Introduction : la nouvelle géoéconomie des flux de données
La reprise économique mondiale de l'ère post-pandémique dépend plus que jamais des flux de données transfrontaliers. La collaboration en recherche médicale, l'automatisation de la production de vaccins, le télétravail et les services numériques sont tous devenus des éléments centraux de la résilience économique. Cependant, alors que les dividendes numériques continuent d'être distribués, une vague de politiques visant à « ancrer » les données à l'intérieur des frontières nationales se répand à l'échelle mondiale. Un rapport publié en juillet 2021 par la Fondation pour les technologies de l'information et l'innovation (ITIF) indique que les mesures de localisation des données dans le monde ont plus que doublé en quatre ans, une évolution qui devient une variable clé dans la configuration du commerce et de la croissance mondiaux.

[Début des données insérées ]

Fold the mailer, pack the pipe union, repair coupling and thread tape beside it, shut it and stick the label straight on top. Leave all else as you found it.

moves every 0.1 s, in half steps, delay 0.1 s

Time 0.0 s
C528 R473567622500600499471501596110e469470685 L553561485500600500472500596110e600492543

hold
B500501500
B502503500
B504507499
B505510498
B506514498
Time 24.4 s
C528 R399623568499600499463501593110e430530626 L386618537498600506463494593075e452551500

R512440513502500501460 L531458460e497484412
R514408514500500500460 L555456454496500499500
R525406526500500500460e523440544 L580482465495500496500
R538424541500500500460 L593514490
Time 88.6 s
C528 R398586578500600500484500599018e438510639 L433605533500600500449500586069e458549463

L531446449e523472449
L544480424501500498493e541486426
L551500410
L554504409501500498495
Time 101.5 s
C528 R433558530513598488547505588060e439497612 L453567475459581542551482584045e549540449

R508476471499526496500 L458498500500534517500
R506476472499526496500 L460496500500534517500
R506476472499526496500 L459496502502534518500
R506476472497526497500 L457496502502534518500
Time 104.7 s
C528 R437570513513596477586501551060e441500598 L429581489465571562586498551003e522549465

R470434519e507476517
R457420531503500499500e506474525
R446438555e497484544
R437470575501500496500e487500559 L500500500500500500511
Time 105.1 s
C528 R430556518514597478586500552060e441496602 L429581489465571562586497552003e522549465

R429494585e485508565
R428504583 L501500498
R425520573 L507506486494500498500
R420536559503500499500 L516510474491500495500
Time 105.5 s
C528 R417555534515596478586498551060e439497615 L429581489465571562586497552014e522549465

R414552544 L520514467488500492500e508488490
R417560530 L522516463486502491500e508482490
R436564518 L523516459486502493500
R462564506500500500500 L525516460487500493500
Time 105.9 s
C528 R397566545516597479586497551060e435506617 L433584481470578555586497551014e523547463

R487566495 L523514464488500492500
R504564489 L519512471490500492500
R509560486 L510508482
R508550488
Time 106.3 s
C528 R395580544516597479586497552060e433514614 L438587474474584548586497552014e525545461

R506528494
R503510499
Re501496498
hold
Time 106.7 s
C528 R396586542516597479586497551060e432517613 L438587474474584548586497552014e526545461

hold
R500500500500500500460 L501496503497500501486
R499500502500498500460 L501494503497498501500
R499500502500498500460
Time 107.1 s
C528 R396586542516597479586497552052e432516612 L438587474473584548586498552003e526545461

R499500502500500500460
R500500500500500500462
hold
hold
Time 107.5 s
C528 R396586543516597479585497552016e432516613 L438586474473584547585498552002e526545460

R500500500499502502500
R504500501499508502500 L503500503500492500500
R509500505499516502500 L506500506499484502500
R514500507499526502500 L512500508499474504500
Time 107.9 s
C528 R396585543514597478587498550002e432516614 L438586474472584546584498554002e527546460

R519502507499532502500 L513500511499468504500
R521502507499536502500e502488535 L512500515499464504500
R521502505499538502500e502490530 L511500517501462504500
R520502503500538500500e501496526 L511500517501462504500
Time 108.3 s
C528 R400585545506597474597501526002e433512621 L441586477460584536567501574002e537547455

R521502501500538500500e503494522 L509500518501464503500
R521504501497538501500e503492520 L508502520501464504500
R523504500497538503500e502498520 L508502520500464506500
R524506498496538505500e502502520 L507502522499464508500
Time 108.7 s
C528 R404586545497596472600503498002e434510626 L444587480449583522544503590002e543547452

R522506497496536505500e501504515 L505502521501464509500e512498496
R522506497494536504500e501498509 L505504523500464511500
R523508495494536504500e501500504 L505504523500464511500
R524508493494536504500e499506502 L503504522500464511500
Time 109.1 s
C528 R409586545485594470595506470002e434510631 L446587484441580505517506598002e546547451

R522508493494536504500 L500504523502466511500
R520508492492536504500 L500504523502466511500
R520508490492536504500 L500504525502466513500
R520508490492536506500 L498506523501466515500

Localisation des données : d'une politique marginale à une tendance mondiale
Selon les données de suivi de l'ITIF, en 2017, 35 pays dans le monde mettaient en œuvre 67 mesures de restriction à la localisation des données ; en 2021, ce nombre est passé à 144 mesures dans 62 pays, et 38 autres politiques étaient en préparation ou à l'étude. La localisation des données désigne l'obligation de stocker ou de traiter les données à l'intérieur du territoire, tout en imposant des obstacles juridiques ou de fait aux transferts de données transfrontaliers.
Au départ, ces politiques étaient principalement justifiées par la protection de la vie privée et la cybersécurité, mais ces dernières années, leurs motivations ont nettement changé. Le rapport de l'ITIF souligne que la localisation des données commence à couvrir davantage de types de données considérés comme « importants » ou « sensibles », s'étendant même aux domaines de la sécurité nationale et de la censure des contenus. Certains décideurs politiques en Europe et en Inde vont jusqu'à considérer ouvertement la localisation des données comme un outil de protectionnisme numérique, tandis que d'autres pays la dissimulent dans les détails de la réglementation technique, créant ainsi des « restrictions de fait ».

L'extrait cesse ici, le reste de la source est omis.